Memorandum: Defendant appeals from a judgment convicting him upon a jury verdict of two counts of murder in the second degree (Penal Law § 125.25  ). The contention of defendant that he was deprived of a fair trial by prosecutorial misconduct on summation is not preserved for our review (see CPL 470.05 ) and, in any event, that contention is without merit. The alleged instances of prosecutorial misconduct were “either a fair response to defense counsel's summation or fair comment on the evidence” (People v. Anderson, 52 AD3d 1320, 1321, lv denied 11 NY3d 733).
We reject the contention of defendant in his main and pro se supplemental briefs that he was denied effective assistance of counsel. Defendant was arrested in Alabama more than one year after the murders. The record does not contain any evidence of an
“ ‘innocent explanation’ “ for defendant's presence in Alabama at that time (People v. Solimini, 69 AD3d 657, 658, lv denied 14 NY3d 893). Contrary to the contention of defendant, we conclude that defense counsel's failure to request a jury charge regarding consciousness of guilt based upon defendant's flight was a valid tactical decision to avoid unnecessarily focusing the attention of the jury on defendant's travel to Alabama following the murders (see CJI2d [NY] Consciousness of Guilt; see generally People v. Peake, 14 AD3d 936, 937-938). Defendant was not denied effective assistance of counsel based on defense counsel's failure to object to the allegedly improper comments by the prosecutor on summation inasmuch as those comments did not constitute prosecutorial misconduct (see generally People v. Caban, 5 NY3d 143, 152). With respect to the alleged ineffective assistance of defense counsel in cross-examining the eyewitness and in stipulating to the admission in evidence of an autopsy photograph of one of the victims for the limited purpose of identifying him, we conclude that, when viewed as a whole, defense counsel's efforts reflect “a reasonable and legitimate strategy under the circumstances and evidence presented” (People v. Benevento, 91 N.Y.2d 708, 713). We therefore conclude that defendant received meaningful representation (see generally People v. Baldi, 54 N.Y.2d 137, 147; People v. Workman, 277 A.D.2d 1029, 1032, lv denied 96 N.Y.2d 764).

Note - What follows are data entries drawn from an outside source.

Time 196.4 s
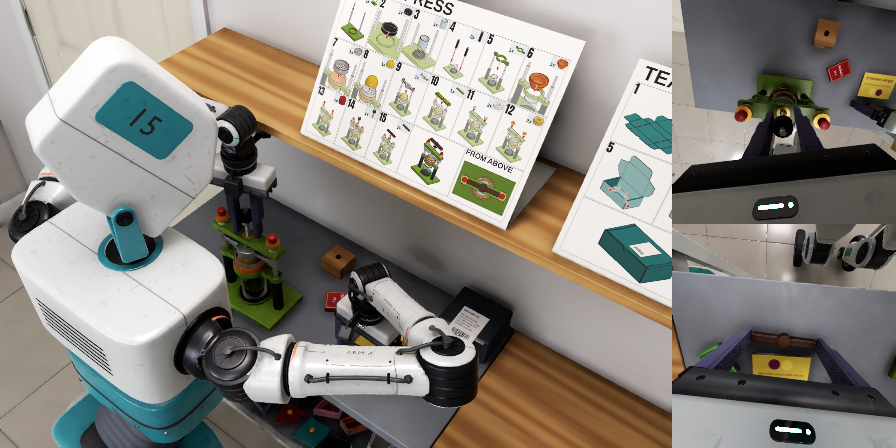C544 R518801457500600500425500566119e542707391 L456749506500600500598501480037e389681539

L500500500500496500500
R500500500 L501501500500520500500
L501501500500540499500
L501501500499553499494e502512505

Viewing the evidence in light of the elements of the crimes as charged to the jury (see People v. Danielson, 9 NY3d 342, 349), we also reject defendant's contention that the verdict is against the weight of the evidence (see generally People v. Bleakley, 69 N.Y.2d 490, 495).
We reject the further contention of defendant in his pro se supplemental brief that he was denied the right to be present at a critical stage of the proceedings, i.e., a discussion between the prosecutor and the court with respect to the prosecutor's intention to compel defendant to show his gold teeth to the jury (cf. People v. Dokes, 79 N.Y.2d 656, 662). The Fifth Amendment privilege against self-incrimination does not preclude a defendant from being required to reveal the physical characteristics of his or her body (see People v. Havrish, 8 NY3d 389, 393, cert denied 552 U.S. 886; People v. Slavin, 1 NY3d 392, 398, cert denied 543 U.S. 818), nor is there any requirement that the prosecutor provide defendant with pretrial notice of the intent to use such evidence (see People v. Holmes, 304 A.D.2d 1043, 1044, lv denied 100 N.Y.2d 642). Thus, the discussion between the prosecutor and the court regarding that issue was “not only noncritical[ ] but, as a matter of law, unnecessary” (People v. Contreras, 12 NY3d 268, 273).
We also reject the contention of defendant in his pro se supplemental brief that he was denied a fair trial by the admission in evidence of certain autopsy photographs of the murder victims. “The general rule is that photographs of the deceased are admissible if they tend to prove or disprove a disputed or material issue, to illustrate or elucidate other relevant evidence[ ] or to corroborate or disprove some other evidence offered or to be offered” (People v. Pobliner, 32 N.Y.2d 356, 369, rearg. denied 33 N.Y.2d 657, cert denied 416 U.S. 905). “Photographic evidence should be excluded only if its sole purpose is to arouse the emotions of the jury and to prejudice the defendant” (id. at 370), and that is not the case here. “[T]he [two] photographs at issue were relevant to prove the identity of the murder victim [s] ․, and thus the court did not abuse its discretion in admitting the photographs in evidence” (People v. Jones, 43 AD3d 1296, 1298, lv denied 9 NY3d 991, 10 NY3d 812).